La maggior parte degli uomini presenti sono rimasti sconcertati, il clima generale era di interesse. Ma, a parte un piccolo numero di uomini che da tempo fa pratica politica di autocoscienza, a mio parere, gli altri maschi si sono sottratti al confronto vero con noi. Alcuni si sono zittiti. Un relatore, l’antropologo G. Biondi, ha detto con forza di aver parlato dell’evoluzione biologica solo come scienziato, riferendosi unicamente alle scienze sperimentali e non intendeva andare oltre: la vita non è stata creata da Dio, è nata dalla chimica. L’altro relatore, il filosofo G. Giorello ha dovuto assentarsi, avrebbe risposto alle domande via e-mail (?). Altre figure di spicco delle CdB storiche hanno schivato il confronto diretto con noi, in particolare sulla visione maschile di separare cielo e terra e tutto quello che ne consegue. Tale visione è stata scalzata dalle parole autorevoli delle due relatrici presenti in quel luogo, Luciana Percovich e Letizia Tomassone.
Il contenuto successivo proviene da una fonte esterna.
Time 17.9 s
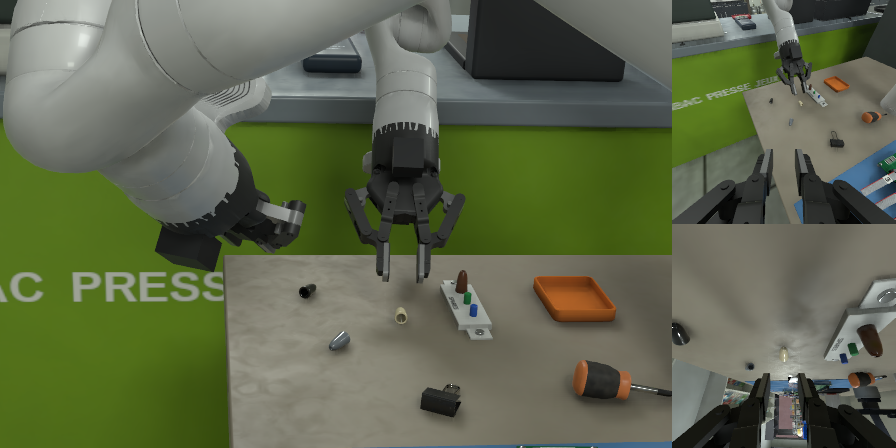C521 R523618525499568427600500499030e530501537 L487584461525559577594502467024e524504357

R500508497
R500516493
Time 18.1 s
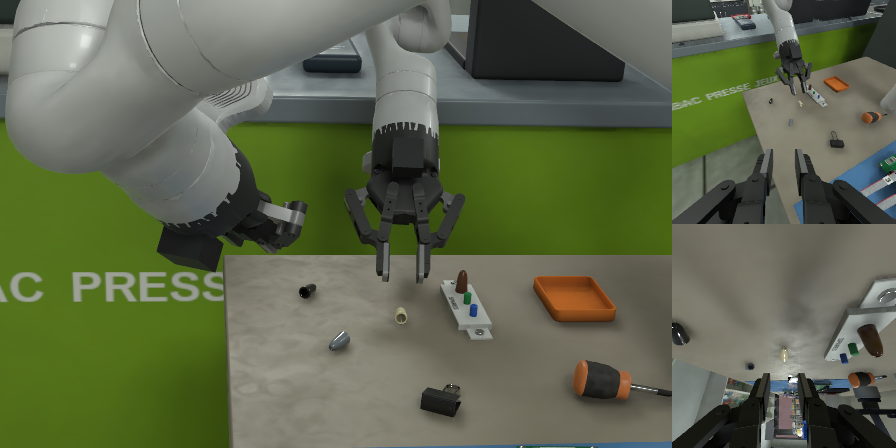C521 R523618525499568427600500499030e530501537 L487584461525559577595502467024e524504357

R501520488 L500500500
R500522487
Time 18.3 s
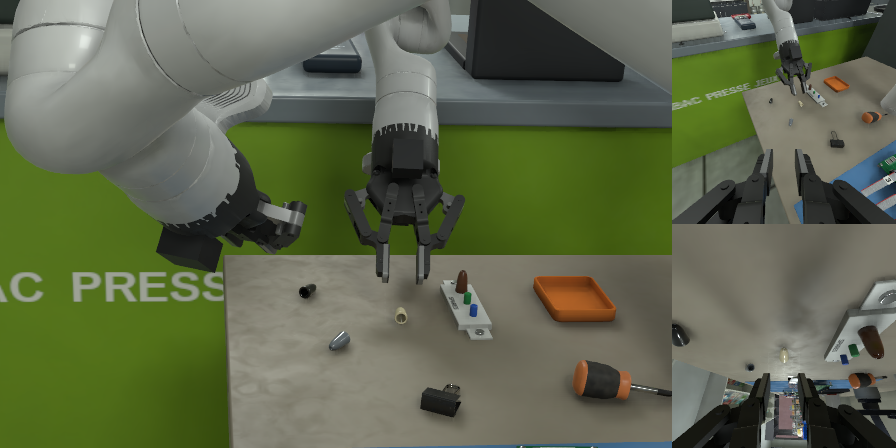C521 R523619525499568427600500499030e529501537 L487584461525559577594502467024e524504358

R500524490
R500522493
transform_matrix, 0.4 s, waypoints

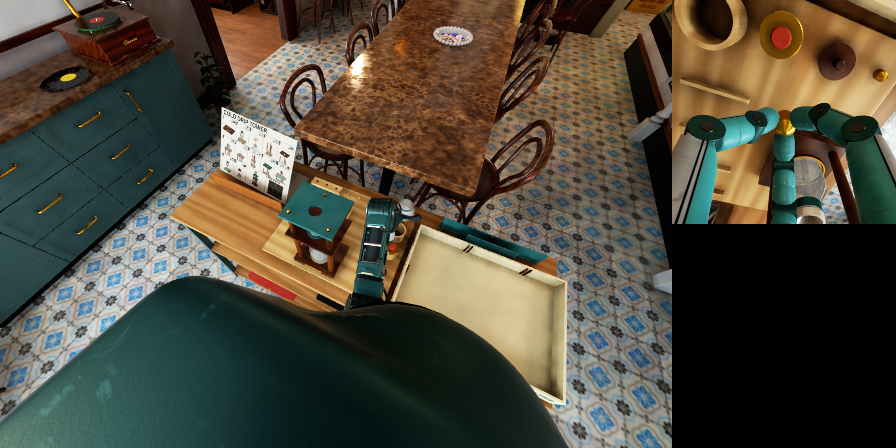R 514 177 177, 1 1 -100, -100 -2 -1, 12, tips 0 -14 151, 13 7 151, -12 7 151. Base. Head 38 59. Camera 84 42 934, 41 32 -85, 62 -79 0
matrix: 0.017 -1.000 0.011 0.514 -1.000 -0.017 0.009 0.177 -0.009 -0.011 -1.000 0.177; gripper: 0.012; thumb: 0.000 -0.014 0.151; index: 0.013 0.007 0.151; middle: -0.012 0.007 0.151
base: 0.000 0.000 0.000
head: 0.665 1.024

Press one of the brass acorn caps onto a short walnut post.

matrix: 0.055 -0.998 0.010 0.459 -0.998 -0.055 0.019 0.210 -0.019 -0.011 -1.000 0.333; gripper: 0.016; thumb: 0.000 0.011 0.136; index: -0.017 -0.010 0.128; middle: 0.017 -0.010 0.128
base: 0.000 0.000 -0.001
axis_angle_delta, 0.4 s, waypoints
E’ stato un vero e proprio avvenimento aurorale, di cui le CdB in generale non potranno non tenere conto. Siamo di fronte a un cristianesimo irrigidito nell’immagine paterna, unico modo di dire Dio, espressione di una chiesa cattolica maschile e gerarchica, che ha escluso le donne e di cui il papa è il capo supremo. Una chiesa sulla quale oggi l’attuale papa invoca il soffio dello Spirito del Vangelo di Gesù. Se la sua strada è questa, sarà proprio il lavoro che molte donne, laiche e religiose, stanno facendo sul Divino che lo aiuterà. Crediamo che il papa sappia che la libertà femminile comporta indipendenza simbolica e non omologazione al maschile. Sarà questo il motivo per cui l’autorità femminile fa tanta paura?